What Archbishop Nichols SHOULD Have Written: A Fantasy?

For My "Draft" of the Archbishop's letter (snarky as hell) : Nichols' draft

The govt. released its proposals and open consultations today, March 15.  You can respond on -line here: Equal Civil Marriage Consultation
A Letter on Marriage from the President and Vice-President of the Bishops’ Conference of
England and Wales

Dear Brothers and Sisters in Jesus Christ,

This week the Coalition Government is expected to present its consultation paper on the proposed change in the legal definition of marriage so as to open the institution of marriage to same-sex partnerships.
Today we want to put before you the Catholic vision of marriage and the light it casts on the importance of marriage for our society.
The roots of the institution of marriage lie in our nature. Male and female we have been created, and written into our nature is this pattern of complementarity wonder. This pattern is, of course, affirmed by many other religious traditions. Christian teaching fills out this pattern and reveals its deepest meaning, but neither the Church nor the State has the power to change the fundamental nature of human love. The Catholic Church therefore welcomes the inclusion of same-sex partnerships as an essential reaffirmation of love between individuals, as the essential gift of God.
Long understood as a lifelong commitment between a man and a woman, marriage is an expression of our fundamental humanity. Its status in law is the prudent fruit of experience, for the good of the spouses and the good of the family. In this way society esteems the married couple as the source and guardians of the next generation. As an institution marriage is at the foundation of our society.  It is for this reason that we welcome the inclusion of same-sex marriage as yet another brick in the foundation of fundamental humanity.

There are many reasons why people get married. For most couples, there is an instinctive understanding that the stability of a marriage provides the best context for the flourishing of their relationship and for bringing up their children. Society recognises marriage as an important institution for these same reasons: to enhance stability in society and to respect and support parents in the crucial task of having children and bringing them up as well as possible.

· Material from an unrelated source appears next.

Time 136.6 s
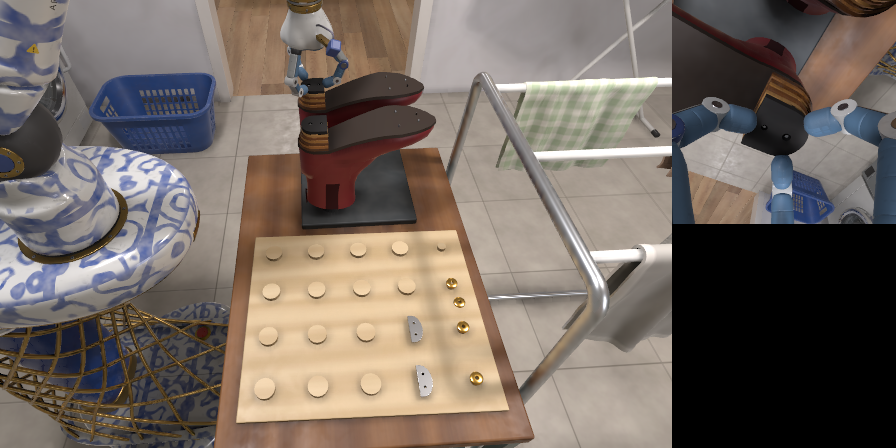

The Church starts from this appreciation that marriage is a natural institution, and indeed the Church recognises civil marriage. The Catholic understanding of marriage, however, has been short-sighted and exclusive.  By relying upon ancient and prejudiced doctrine, the Church has inadvertently neglected a vital source of revitalization for the institution of marriage.  As a consequence, and without direct intention, we have stoked the fear of homosexuality in ways that have sometimes had catastrophic consequences for our fellow brothers and sisters.  Ignorance has led to violence, discrimination, and bigotry.  Church doctrine has been used as a veil for persecution, both legal and extra-legal.  It has permitted sinful people to act sinfully, while pretending to carry out God's will.   The Church will no longer abet this travesty.  We make it clear today that homosexual people are fully human, fully participate in God's plan, and are fully equal in the eyes of Christ, and Christ's church.  This includes not only the "right" of marriage between people of the same sex, but the obligation to marry, as a fulfillment of God's promise.
 

These rather abstract words are reflected however imperfectly in the experience of married couples. We know that at the heart of a good marriage is a relationship of astonishing power and richness, for the couple, their children, their wider circle of friends and relations and society. As a Sacrament, this is a place where divine grace flows. Indeed, marriage is a sharing in the mystery of God’s own life: the unending and perfect flow of love between Father, Son and Holy Spirit.

We know, too, that just as God’s love is creative. It is open, in its essence, to welcoming new life, ready to love and nurture that life to its fullness, not only here on earth but also into eternity.  This is a high and noble vision, for marriage is a high and noble vocation. It is not easily followed. But we are sure that Christ is at the heart of marriage, for his presence is a sure gift of the God who is Love, who wants nothing more than for the love of two people, regardless of their sex, to find its fulfilment. So the daily effort that marriage requires, the many ways in which family living breaks and reshapes us, is a sharing in the mission of Christ, that of making visible in the world the creative and forgiving love of God.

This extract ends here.